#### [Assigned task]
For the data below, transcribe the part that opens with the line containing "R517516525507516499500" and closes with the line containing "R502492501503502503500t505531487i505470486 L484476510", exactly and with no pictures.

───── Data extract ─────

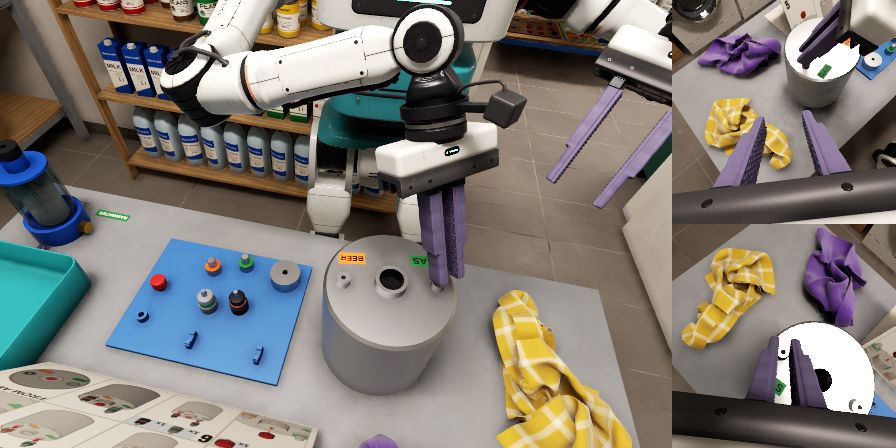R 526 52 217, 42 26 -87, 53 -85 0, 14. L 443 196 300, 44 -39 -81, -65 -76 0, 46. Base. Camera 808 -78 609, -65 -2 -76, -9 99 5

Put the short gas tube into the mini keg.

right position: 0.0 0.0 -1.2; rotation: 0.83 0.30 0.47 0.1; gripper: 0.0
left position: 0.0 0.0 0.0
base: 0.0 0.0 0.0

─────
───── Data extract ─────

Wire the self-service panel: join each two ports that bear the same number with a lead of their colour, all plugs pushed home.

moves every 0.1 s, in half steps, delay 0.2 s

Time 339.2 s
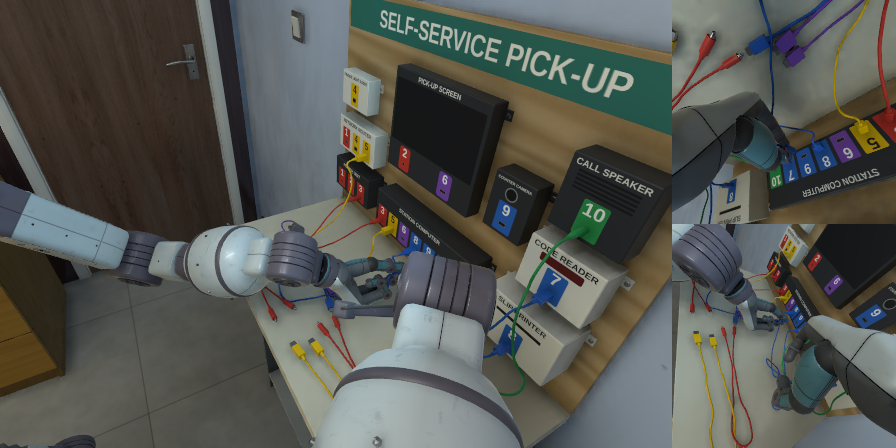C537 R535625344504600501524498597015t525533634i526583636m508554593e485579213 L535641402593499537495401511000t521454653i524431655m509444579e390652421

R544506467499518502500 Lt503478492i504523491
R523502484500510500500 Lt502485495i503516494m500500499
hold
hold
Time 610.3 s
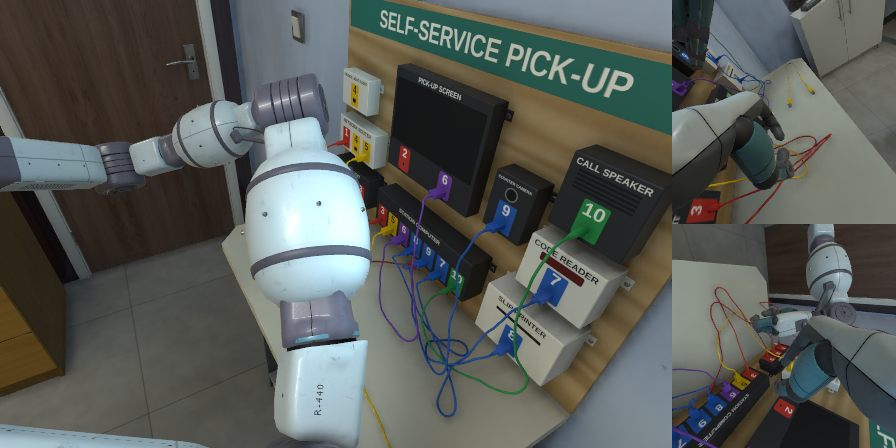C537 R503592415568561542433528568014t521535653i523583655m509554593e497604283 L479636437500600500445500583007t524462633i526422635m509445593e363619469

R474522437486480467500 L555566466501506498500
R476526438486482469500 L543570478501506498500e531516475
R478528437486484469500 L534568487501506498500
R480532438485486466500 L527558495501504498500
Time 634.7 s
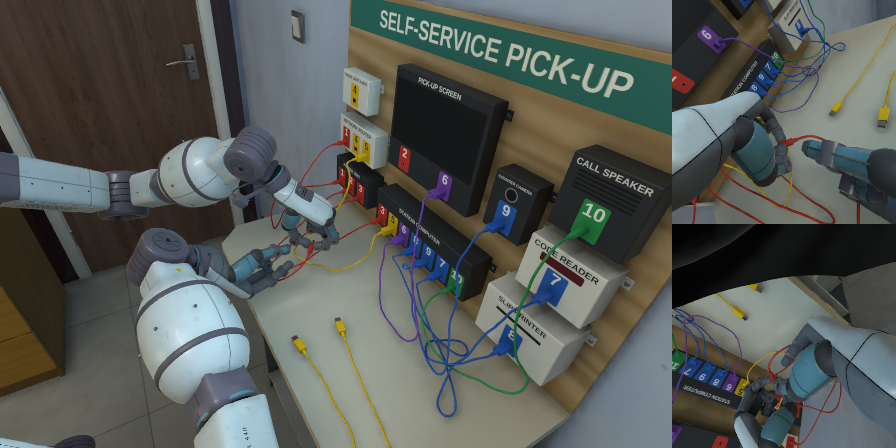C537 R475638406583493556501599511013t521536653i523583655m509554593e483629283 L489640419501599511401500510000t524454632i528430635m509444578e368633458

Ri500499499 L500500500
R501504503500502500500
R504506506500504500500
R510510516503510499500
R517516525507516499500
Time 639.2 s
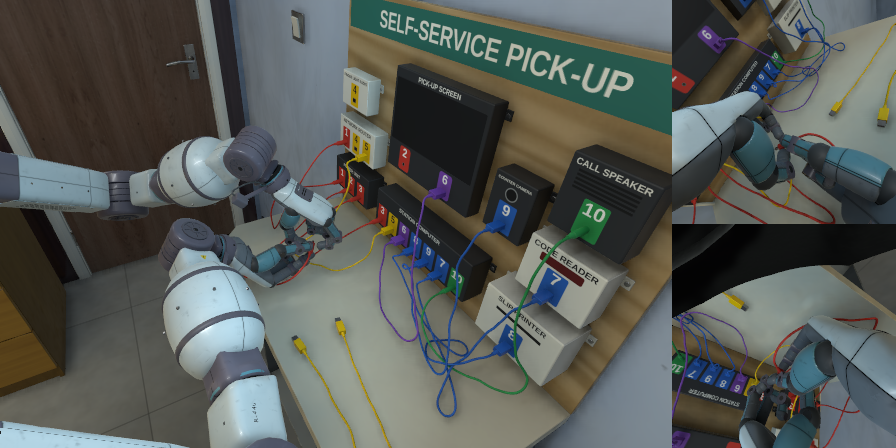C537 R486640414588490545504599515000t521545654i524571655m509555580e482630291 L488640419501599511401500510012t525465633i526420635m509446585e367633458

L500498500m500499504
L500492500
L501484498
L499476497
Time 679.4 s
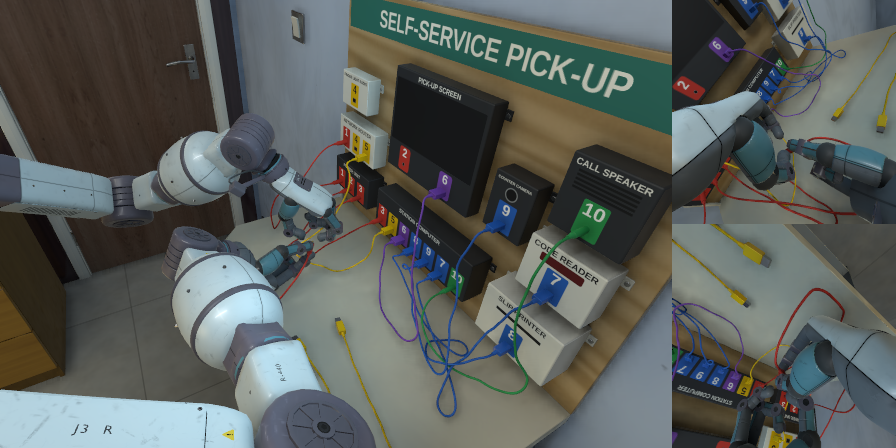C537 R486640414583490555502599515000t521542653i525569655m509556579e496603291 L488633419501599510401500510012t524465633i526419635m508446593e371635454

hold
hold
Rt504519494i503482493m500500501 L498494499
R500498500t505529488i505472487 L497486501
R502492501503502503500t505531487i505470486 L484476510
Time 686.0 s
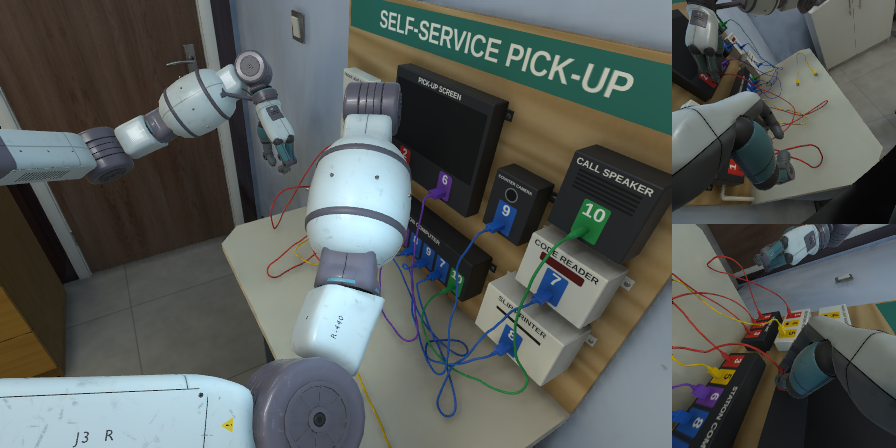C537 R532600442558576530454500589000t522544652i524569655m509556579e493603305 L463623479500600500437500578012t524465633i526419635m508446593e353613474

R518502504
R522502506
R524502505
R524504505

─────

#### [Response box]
R517516525507516499500
Time 639.2 s
C537 R486640414588490545504599515000t521545654i524571655m509555580e482630291 L488640419501599511401500510012t525465633i526420635m509446585e367633458

L500498500m500499504
L500492500
L501484498
L499476497
Time 679.4 s
C537 R486640414583490555502599515000t521542653i525569655m509556579e496603291 L488633419501599510401500510012t524465633i526419635m508446593e371635454

hold
hold
Rt504519494i503482493m500500501 L498494499
R500498500t505529488i505472487 L497486501
R502492501503502503500t505531487i505470486 L484476510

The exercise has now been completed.